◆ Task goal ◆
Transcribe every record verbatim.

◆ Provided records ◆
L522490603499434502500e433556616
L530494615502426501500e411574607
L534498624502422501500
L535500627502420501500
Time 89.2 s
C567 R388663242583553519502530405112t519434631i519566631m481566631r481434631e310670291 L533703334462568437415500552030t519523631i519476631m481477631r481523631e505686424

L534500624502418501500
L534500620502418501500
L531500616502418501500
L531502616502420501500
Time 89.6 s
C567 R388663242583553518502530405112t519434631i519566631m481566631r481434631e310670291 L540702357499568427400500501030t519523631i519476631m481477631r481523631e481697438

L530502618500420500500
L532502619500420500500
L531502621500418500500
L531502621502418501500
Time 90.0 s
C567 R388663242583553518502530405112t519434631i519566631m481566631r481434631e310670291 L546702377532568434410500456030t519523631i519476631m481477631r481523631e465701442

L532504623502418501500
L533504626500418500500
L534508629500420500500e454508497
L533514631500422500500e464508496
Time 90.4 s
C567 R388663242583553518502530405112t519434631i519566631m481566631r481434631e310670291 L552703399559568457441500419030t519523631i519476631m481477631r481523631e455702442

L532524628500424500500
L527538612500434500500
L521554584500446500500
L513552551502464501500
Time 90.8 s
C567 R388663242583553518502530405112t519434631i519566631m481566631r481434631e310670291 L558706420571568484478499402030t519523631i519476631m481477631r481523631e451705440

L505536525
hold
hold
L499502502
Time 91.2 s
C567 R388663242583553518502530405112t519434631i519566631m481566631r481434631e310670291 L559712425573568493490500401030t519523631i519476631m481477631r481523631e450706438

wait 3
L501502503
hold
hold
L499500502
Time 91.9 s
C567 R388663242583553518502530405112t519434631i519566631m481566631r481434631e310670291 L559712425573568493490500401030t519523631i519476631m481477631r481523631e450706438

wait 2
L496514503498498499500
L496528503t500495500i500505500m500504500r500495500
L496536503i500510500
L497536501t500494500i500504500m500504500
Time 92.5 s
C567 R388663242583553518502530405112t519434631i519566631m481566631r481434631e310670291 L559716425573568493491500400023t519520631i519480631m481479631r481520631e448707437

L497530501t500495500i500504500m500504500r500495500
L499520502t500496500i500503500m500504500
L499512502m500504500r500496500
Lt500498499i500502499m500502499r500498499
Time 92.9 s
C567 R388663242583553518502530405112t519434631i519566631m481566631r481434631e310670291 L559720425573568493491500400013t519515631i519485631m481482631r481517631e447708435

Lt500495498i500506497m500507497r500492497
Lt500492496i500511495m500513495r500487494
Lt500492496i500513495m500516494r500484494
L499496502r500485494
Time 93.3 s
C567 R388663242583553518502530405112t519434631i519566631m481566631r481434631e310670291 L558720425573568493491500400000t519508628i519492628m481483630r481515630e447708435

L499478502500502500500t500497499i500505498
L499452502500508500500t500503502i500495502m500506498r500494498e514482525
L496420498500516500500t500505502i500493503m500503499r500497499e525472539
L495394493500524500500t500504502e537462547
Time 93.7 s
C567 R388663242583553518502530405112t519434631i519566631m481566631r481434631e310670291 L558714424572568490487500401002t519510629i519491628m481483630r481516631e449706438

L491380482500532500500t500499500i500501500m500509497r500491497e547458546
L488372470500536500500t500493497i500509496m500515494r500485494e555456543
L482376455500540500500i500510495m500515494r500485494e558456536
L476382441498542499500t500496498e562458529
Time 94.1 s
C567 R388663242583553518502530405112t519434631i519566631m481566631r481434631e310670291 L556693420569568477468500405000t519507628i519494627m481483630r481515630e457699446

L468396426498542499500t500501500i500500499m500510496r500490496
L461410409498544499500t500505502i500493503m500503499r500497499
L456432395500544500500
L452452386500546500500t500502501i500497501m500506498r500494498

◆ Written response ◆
L522490603499434502500e433556616
L530494615502426501500e411574607
L534498624502422501500
L535500627502420501500
Time 89.2 s
C567 R388663242583553519502530405112t519434631i519566631m481566631r481434631e310670291 L533703334462568437415500552030t519523631i519476631m481477631r481523631e505686424

L534500624502418501500
L534500620502418501500
L531500616502418501500
L531502616502420501500
Time 89.6 s
C567 R388663242583553518502530405112t519434631i519566631m481566631r481434631e310670291 L540702357499568427400500501030t519523631i519476631m481477631r481523631e481697438

L530502618500420500500
L532502619500420500500
L531502621500418500500
L531502621502418501500
Time 90.0 s
C567 R388663242583553518502530405112t519434631i519566631m481566631r481434631e310670291 L546702377532568434410500456030t519523631i519476631m481477631r481523631e465701442

L532504623502418501500
L533504626500418500500
L534508629500420500500e454508497
L533514631500422500500e464508496
Time 90.4 s
C567 R388663242583553518502530405112t519434631i519566631m481566631r481434631e310670291 L552703399559568457441500419030t519523631i519476631m481477631r481523631e455702442

L532524628500424500500
L527538612500434500500
L521554584500446500500
L513552551502464501500
Time 90.8 s
C567 R388663242583553518502530405112t519434631i519566631m481566631r481434631e310670291 L558706420571568484478499402030t519523631i519476631m481477631r481523631e451705440

L505536525
hold
hold
L499502502
Time 91.2 s
C567 R388663242583553518502530405112t519434631i519566631m481566631r481434631e310670291 L559712425573568493490500401030t519523631i519476631m481477631r481523631e450706438

wait 3
L501502503
hold
hold
L499500502
Time 91.9 s
C567 R388663242583553518502530405112t519434631i519566631m481566631r481434631e310670291 L559712425573568493490500401030t519523631i519476631m481477631r481523631e450706438

wait 2
L496514503498498499500
L496528503t500495500i500505500m500504500r500495500
L496536503i500510500
L497536501t500494500i500504500m500504500
Time 92.5 s
C567 R388663242583553518502530405112t519434631i519566631m481566631r481434631e310670291 L559716425573568493491500400023t519520631i519480631m481479631r481520631e448707437

L497530501t500495500i500504500m500504500r500495500
L499520502t500496500i500503500m500504500
L499512502m500504500r500496500
Lt500498499i500502499m500502499r500498499
Time 92.9 s
C567 R388663242583553518502530405112t519434631i519566631m481566631r481434631e310670291 L559720425573568493491500400013t519515631i519485631m481482631r481517631e447708435

Lt500495498i500506497m500507497r500492497
Lt500492496i500511495m500513495r500487494
Lt500492496i500513495m500516494r500484494
L499496502r500485494
Time 93.3 s
C567 R388663242583553518502530405112t519434631i519566631m481566631r481434631e310670291 L558720425573568493491500400000t519508628i519492628m481483630r481515630e447708435

L499478502500502500500t500497499i500505498
L499452502500508500500t500503502i500495502m500506498r500494498e514482525
L496420498500516500500t500505502i500493503m500503499r500497499e525472539
L495394493500524500500t500504502e537462547
Time 93.7 s
C567 R388663242583553518502530405112t519434631i519566631m481566631r481434631e310670291 L558714424572568490487500401002t519510629i519491628m481483630r481516631e449706438

L491380482500532500500t500499500i500501500m500509497r500491497e547458546
L488372470500536500500t500493497i500509496m500515494r500485494e555456543
L482376455500540500500i500510495m500515494r500485494e558456536
L476382441498542499500t500496498e562458529
Time 94.1 s
C567 R388663242583553518502530405112t519434631i519566631m481566631r481434631e310670291 L556693420569568477468500405000t519507628i519494627m481483630r481515630e457699446

L468396426498542499500t500501500i500500499m500510496r500490496
L461410409498544499500t500505502i500493503m500503499r500497499
L456432395500544500500
L452452386500546500500t500502501i500497501m500506498r500494498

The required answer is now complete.